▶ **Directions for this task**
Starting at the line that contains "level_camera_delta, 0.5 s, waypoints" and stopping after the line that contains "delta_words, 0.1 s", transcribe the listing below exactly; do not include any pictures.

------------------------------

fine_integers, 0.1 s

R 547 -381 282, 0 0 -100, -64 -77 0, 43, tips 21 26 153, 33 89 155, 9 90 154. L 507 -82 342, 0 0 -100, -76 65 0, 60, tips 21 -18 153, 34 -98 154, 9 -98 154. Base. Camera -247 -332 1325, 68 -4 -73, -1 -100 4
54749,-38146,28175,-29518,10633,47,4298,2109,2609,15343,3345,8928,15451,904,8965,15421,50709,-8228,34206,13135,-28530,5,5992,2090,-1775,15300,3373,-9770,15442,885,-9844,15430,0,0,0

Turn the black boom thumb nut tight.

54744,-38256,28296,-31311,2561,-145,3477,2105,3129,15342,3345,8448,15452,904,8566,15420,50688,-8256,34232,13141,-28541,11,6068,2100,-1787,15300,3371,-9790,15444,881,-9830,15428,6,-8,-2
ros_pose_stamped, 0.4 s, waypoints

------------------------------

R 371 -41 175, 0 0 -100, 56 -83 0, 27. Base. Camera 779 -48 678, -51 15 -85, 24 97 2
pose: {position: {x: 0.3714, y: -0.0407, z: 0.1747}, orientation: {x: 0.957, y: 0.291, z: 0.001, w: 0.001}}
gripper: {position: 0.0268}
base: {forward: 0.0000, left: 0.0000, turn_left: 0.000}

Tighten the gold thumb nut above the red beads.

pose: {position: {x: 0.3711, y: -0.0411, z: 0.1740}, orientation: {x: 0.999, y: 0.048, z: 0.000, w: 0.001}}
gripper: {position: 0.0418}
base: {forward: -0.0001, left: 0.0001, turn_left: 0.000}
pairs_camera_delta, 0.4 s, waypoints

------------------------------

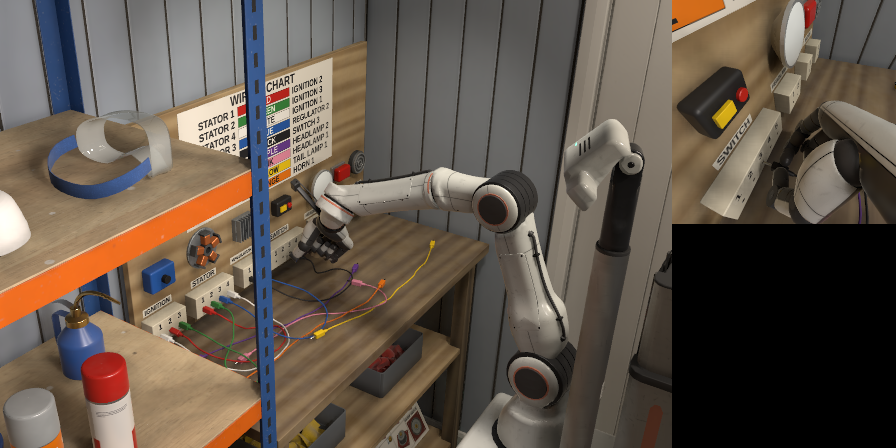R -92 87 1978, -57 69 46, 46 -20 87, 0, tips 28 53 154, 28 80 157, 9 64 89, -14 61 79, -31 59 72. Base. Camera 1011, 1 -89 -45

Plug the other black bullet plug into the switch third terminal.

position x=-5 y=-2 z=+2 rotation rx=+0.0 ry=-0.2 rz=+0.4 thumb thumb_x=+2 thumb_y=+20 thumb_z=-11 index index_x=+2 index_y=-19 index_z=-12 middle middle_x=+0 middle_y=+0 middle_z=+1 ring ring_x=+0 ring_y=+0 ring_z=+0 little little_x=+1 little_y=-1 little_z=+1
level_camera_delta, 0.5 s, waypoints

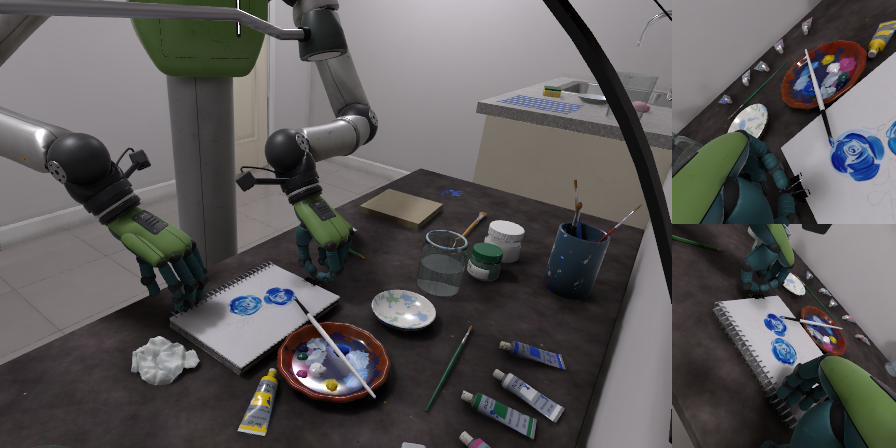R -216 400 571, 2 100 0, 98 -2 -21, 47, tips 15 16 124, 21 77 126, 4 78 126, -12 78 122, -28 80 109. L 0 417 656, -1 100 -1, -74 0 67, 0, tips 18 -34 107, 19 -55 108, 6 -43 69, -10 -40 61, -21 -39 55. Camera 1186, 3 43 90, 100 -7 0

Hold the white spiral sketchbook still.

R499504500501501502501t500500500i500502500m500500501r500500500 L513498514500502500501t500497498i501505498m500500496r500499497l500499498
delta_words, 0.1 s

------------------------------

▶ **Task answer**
level_camera_delta, 0.5 s, waypoints

R -216 400 571, 2 100 0, 98 -2 -21, 47, tips 15 16 124, 21 77 126, 4 78 126, -12 78 122, -28 80 109. L 0 417 656, -1 100 -1, -74 0 67, 0, tips 18 -34 107, 19 -55 108, 6 -43 69, -10 -40 61, -21 -39 55. Camera 1186, 3 43 90, 100 -7 0

Hold the white spiral sketchbook still.

R499504500501501502501t500500500i500502500m500500501r500500500 L513498514500502500501t500497498i501505498m500500496r500499497l500499498
delta_words, 0.1 s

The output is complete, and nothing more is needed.